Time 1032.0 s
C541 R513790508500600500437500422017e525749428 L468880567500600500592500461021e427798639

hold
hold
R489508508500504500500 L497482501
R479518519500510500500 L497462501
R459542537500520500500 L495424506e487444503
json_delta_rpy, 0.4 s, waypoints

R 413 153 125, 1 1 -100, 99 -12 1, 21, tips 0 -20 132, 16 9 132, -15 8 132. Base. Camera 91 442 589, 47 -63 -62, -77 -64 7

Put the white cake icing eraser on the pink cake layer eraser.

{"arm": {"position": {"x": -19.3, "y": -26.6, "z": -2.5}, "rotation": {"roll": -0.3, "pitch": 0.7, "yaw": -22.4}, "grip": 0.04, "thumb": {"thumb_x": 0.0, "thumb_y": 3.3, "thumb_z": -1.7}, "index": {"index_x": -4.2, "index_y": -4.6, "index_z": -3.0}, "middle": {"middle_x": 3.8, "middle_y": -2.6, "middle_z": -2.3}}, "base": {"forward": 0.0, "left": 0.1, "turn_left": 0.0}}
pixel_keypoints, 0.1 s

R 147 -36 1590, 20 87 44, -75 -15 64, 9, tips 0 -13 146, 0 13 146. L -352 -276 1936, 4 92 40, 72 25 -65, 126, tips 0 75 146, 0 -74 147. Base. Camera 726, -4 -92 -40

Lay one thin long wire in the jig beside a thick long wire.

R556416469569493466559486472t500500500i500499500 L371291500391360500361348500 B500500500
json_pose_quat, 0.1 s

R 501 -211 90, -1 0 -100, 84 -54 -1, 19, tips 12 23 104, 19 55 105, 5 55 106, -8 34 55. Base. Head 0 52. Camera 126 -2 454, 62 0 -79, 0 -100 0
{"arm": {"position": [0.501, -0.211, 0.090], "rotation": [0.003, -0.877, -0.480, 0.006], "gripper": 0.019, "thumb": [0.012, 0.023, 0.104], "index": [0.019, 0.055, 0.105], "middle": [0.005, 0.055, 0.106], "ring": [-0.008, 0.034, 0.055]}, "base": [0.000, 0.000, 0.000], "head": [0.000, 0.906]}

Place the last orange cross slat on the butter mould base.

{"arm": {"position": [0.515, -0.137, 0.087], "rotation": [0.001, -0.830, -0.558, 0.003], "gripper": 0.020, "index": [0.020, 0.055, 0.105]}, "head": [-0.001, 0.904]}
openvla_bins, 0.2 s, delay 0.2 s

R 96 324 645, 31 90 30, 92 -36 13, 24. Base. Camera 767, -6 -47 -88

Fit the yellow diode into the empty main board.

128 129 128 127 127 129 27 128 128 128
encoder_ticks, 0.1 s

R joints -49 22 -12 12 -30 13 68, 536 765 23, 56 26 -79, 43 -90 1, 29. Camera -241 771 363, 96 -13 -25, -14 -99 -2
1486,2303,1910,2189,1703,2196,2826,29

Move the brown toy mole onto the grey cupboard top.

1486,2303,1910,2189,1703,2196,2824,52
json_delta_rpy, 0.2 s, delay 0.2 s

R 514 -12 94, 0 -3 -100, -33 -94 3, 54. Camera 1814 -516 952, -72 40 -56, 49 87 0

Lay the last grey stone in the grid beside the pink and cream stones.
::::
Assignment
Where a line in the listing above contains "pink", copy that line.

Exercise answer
Put the white cake icing eraser on the pink cake layer eraser.
Lay the last grey stone in the grid beside the pink and cream stones.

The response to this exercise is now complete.